Introduction An essential priority in rehabilitation after anterior cruciate ligament reconstruction (ACLR) is the restoration of knee muscle strength. We aimed to describe quadriceps and hamstrings strength after ACLR of an uncomplicated rehabilitation course, categorized into level of activity and graft type (patellar-tendon – BPTBG, hamstring – HSG).

Methods Isokinetic concentric strength (body weight – BW-adjusted) was measured in 392 athletes (26.2±6.7y) at five time-points (3, 4.5, 6, 7.5, and 9m) following ACLR. Data was analyzed using mixed-effects models and participant specific random effects. Fixed effects included graft type, athlete categorization, and assessment time. We applied Tukey adjustment for multiple comparisons.

Results Professional athletes (HSG) displayed greater quadriceps strength than recreational (BPTBG) at all time-points (except 7.5m). No other significant differences were noted.

Professional and recreational athletes’ quadriceps strength significantly increased through time (irrespective of graft type). Professionals (HSG) reached >2.5 BW quadriceps strength at 6-months, and recreationals >2.3 BW at 7.5-months.
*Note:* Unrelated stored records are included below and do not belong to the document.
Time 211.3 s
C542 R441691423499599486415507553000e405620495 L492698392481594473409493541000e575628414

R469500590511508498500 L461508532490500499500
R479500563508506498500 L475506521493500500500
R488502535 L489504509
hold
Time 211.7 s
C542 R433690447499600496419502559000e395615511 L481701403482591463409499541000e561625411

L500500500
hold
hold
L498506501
Professional athletes showed significantly greater hamstring strength through time (irrespective of graft type). Both athletic categories reached maximum hamstring strength at 6-months post operatively (>1.7 BPTB and >1.5 HS, BW).
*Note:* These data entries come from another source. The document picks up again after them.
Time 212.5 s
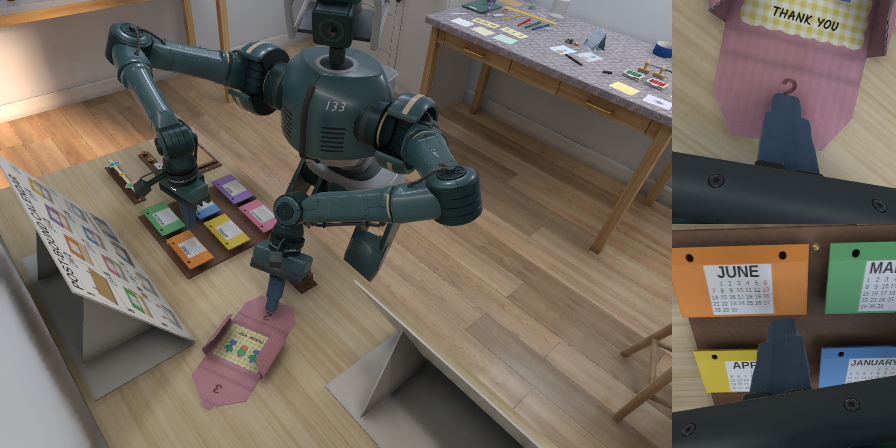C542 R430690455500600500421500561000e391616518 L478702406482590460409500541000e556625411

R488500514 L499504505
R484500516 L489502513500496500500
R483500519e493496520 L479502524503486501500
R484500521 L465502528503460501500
Recreational athletes (BPTBG) displayed a significant increase in hamstring strength (1.4 BW, 4.5m), while for recreational athletes (HSG) strength was consistently improving up to 7.5m.

Conclusions Knee strength increases during rehabilitation but at the initial phase of ACLR rehabilitation is influenced by the graft type, while at the end of rehabilitation it is affected by the activity level. The maximum achieved strength is affected mostly by activity level.